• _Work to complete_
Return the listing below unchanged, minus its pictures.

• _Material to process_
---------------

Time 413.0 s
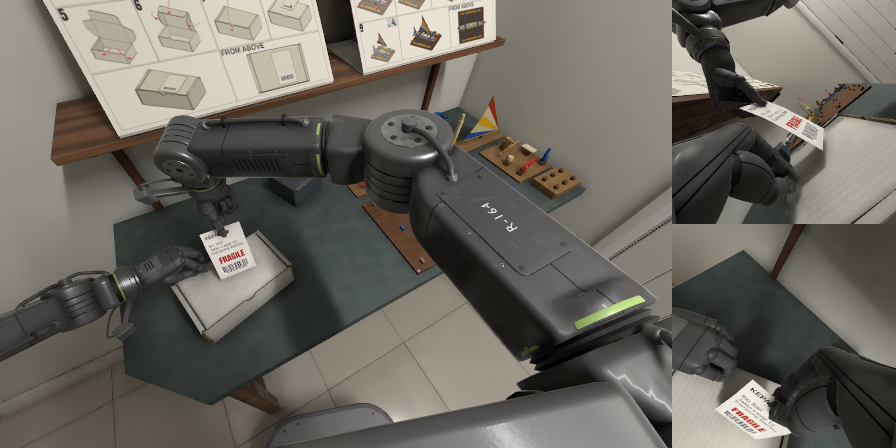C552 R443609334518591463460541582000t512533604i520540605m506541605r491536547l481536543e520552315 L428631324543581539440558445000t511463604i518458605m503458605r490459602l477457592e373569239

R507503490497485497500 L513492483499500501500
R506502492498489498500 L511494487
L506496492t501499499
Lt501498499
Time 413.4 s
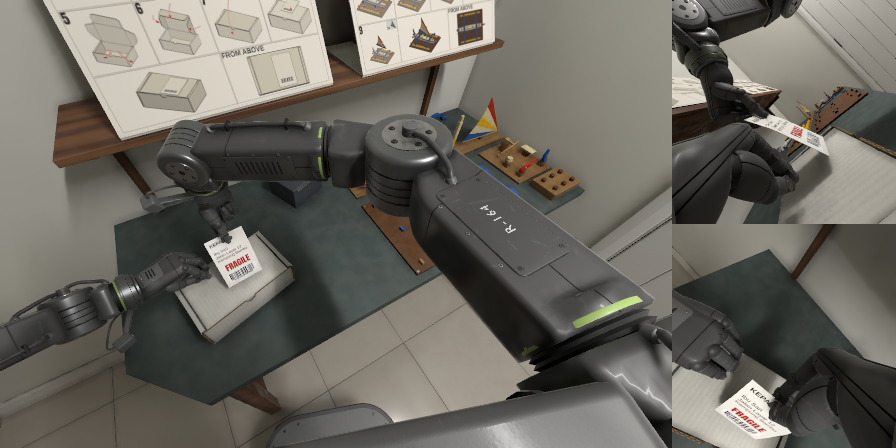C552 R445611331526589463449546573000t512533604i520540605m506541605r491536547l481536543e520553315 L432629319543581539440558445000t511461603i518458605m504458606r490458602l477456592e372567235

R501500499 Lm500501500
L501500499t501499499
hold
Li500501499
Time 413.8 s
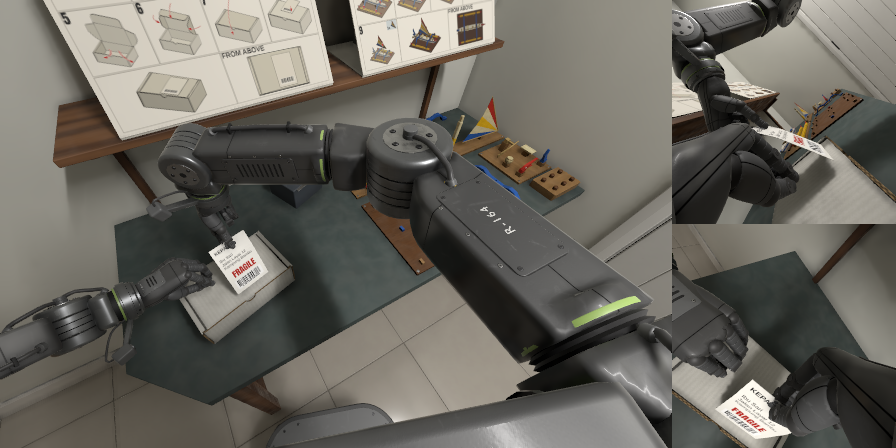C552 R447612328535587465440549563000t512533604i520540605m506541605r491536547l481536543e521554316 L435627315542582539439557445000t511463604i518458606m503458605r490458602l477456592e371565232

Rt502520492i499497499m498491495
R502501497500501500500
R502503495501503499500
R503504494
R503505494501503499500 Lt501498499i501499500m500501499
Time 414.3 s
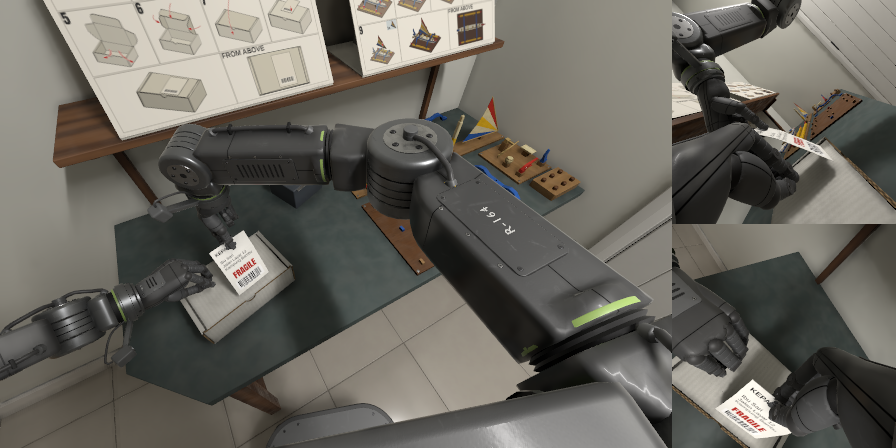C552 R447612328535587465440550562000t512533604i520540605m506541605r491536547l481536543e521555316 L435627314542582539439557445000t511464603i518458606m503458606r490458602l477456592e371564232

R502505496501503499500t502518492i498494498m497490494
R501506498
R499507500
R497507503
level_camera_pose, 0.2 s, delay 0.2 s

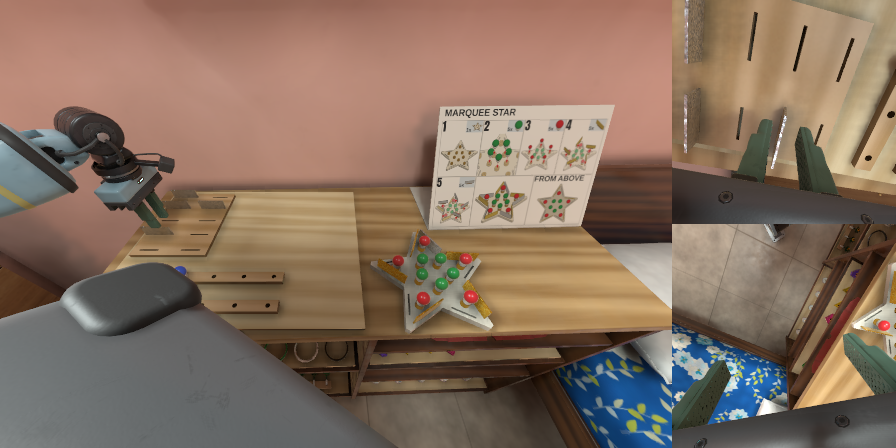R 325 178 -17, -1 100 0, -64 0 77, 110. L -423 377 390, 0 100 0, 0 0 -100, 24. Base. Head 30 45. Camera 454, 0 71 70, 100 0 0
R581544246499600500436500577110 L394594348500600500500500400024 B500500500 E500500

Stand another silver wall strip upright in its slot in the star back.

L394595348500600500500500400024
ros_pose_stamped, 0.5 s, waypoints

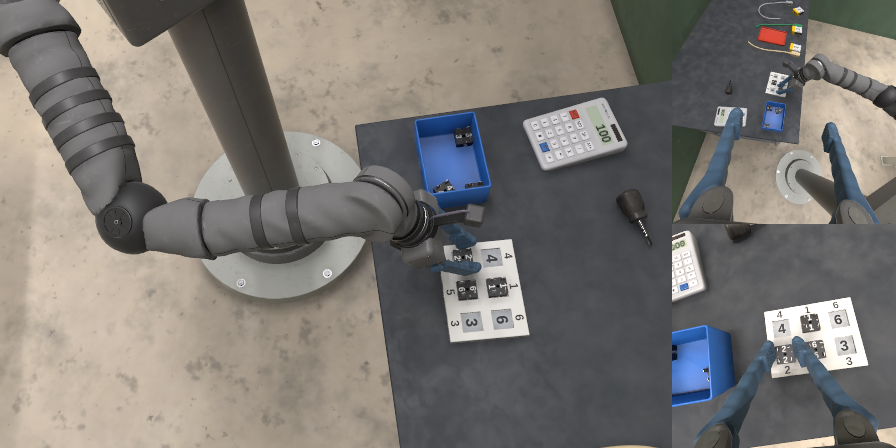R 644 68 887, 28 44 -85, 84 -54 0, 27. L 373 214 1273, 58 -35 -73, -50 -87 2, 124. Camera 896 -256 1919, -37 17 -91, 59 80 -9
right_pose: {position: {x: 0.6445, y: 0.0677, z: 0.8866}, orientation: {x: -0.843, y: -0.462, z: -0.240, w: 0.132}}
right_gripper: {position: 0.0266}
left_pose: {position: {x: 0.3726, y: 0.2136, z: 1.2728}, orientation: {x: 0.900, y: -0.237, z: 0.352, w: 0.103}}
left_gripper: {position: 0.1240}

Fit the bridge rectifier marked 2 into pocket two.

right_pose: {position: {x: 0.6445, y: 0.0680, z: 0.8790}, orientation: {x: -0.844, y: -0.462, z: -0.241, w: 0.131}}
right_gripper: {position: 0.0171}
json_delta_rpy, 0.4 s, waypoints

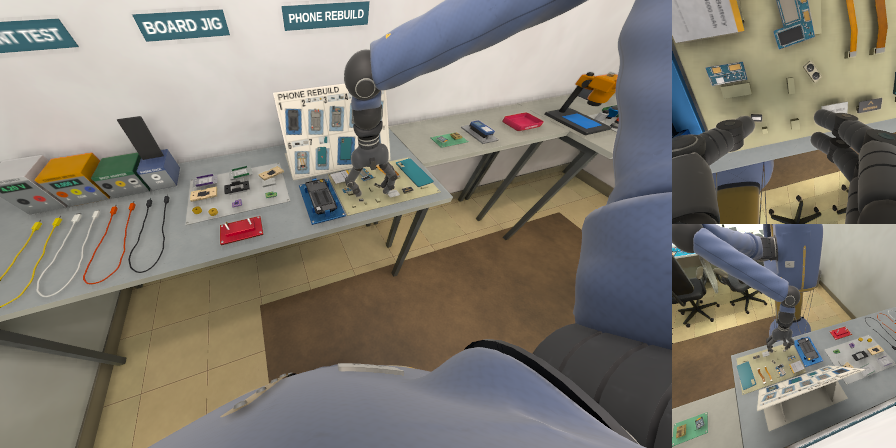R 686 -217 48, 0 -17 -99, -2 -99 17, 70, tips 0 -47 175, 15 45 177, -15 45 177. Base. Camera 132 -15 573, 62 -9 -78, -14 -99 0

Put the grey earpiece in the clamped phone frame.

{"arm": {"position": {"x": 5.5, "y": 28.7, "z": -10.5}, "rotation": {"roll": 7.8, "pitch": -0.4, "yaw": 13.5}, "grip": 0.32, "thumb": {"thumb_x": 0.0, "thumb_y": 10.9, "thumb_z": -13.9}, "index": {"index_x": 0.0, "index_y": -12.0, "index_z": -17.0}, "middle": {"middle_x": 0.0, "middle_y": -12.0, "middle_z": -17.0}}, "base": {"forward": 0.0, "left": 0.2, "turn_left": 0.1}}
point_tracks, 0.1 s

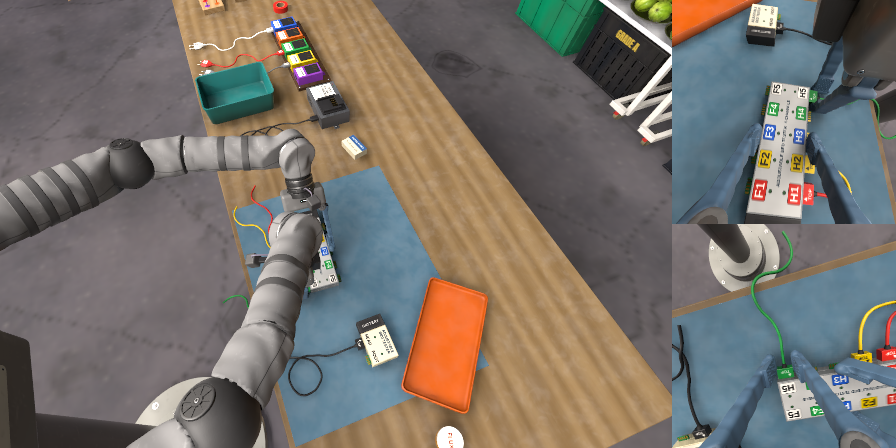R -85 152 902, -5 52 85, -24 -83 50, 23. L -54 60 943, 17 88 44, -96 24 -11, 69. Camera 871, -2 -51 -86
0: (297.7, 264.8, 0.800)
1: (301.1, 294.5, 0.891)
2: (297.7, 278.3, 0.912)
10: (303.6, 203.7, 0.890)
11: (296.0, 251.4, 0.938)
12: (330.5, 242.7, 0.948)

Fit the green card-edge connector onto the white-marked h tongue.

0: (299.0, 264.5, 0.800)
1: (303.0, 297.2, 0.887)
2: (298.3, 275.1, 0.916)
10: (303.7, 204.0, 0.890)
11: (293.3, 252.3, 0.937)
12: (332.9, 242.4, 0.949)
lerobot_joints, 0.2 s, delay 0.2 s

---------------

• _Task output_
Time 413.0 s
C552 R443609334518591463460541582000t512533604i520540605m506541605r491536547l481536543e520552315 L428631324543581539440558445000t511463604i518458605m503458605r490459602l477457592e373569239

R507503490497485497500 L513492483499500501500
R506502492498489498500 L511494487
L506496492t501499499
Lt501498499
Time 413.4 s
C552 R445611331526589463449546573000t512533604i520540605m506541605r491536547l481536543e520553315 L432629319543581539440558445000t511461603i518458605m504458606r490458602l477456592e372567235

R501500499 Lm500501500
L501500499t501499499
hold
Li500501499
Time 413.8 s
C552 R447612328535587465440549563000t512533604i520540605m506541605r491536547l481536543e521554316 L435627315542582539439557445000t511463604i518458606m503458605r490458602l477456592e371565232

Rt502520492i499497499m498491495
R502501497500501500500
R502503495501503499500
R503504494
R503505494501503499500 Lt501498499i501499500m500501499
Time 414.3 s
C552 R447612328535587465440550562000t512533604i520540605m506541605r491536547l481536543e521555316 L435627314542582539439557445000t511464603i518458606m503458606r490458602l477456592e371564232

R502505496501503499500t502518492i498494498m497490494
R501506498
R499507500
R497507503
level_camera_pose, 0.2 s, delay 0.2 s

R 325 178 -17, -1 100 0, -64 0 77, 110. L -423 377 390, 0 100 0, 0 0 -100, 24. Base. Head 30 45. Camera 454, 0 71 70, 100 0 0
R581544246499600500436500577110 L394594348500600500500500400024 B500500500 E500500

Stand another silver wall strip upright in its slot in the star back.

L394595348500600500500500400024
ros_pose_stamped, 0.5 s, waypoints

R 644 68 887, 28 44 -85, 84 -54 0, 27. L 373 214 1273, 58 -35 -73, -50 -87 2, 124. Camera 896 -256 1919, -37 17 -91, 59 80 -9
right_pose: {position: {x: 0.6445, y: 0.0677, z: 0.8866}, orientation: {x: -0.843, y: -0.462, z: -0.240, w: 0.132}}
right_gripper: {position: 0.0266}
left_pose: {position: {x: 0.3726, y: 0.2136, z: 1.2728}, orientation: {x: 0.900, y: -0.237, z: 0.352, w: 0.103}}
left_gripper: {position: 0.1240}

Fit the bridge rectifier marked 2 into pocket two.

right_pose: {position: {x: 0.6445, y: 0.0680, z: 0.8790}, orientation: {x: -0.844, y: -0.462, z: -0.241, w: 0.131}}
right_gripper: {position: 0.0171}
json_delta_rpy, 0.4 s, waypoints

R 686 -217 48, 0 -17 -99, -2 -99 17, 70, tips 0 -47 175, 15 45 177, -15 45 177. Base. Camera 132 -15 573, 62 -9 -78, -14 -99 0

Put the grey earpiece in the clamped phone frame.

{"arm": {"position": {"x": 5.5, "y": 28.7, "z": -10.5}, "rotation": {"roll": 7.8, "pitch": -0.4, "yaw": 13.5}, "grip": 0.32, "thumb": {"thumb_x": 0.0, "thumb_y": 10.9, "thumb_z": -13.9}, "index": {"index_x": 0.0, "index_y": -12.0, "index_z": -17.0}, "middle": {"middle_x": 0.0, "middle_y": -12.0, "middle_z": -17.0}}, "base": {"forward": 0.0, "left": 0.2, "turn_left": 0.1}}
point_tracks, 0.1 s

R -85 152 902, -5 52 85, -24 -83 50, 23. L -54 60 943, 17 88 44, -96 24 -11, 69. Camera 871, -2 -51 -86
0: (297.7, 264.8, 0.800)
1: (301.1, 294.5, 0.891)
2: (297.7, 278.3, 0.912)
10: (303.6, 203.7, 0.890)
11: (296.0, 251.4, 0.938)
12: (330.5, 242.7, 0.948)

Fit the green card-edge connector onto the white-marked h tongue.

0: (299.0, 264.5, 0.800)
1: (303.0, 297.2, 0.887)
2: (298.3, 275.1, 0.916)
10: (303.7, 204.0, 0.890)
11: (293.3, 252.3, 0.937)
12: (332.9, 242.4, 0.949)
lerobot_joints, 0.2 s, delay 0.2 s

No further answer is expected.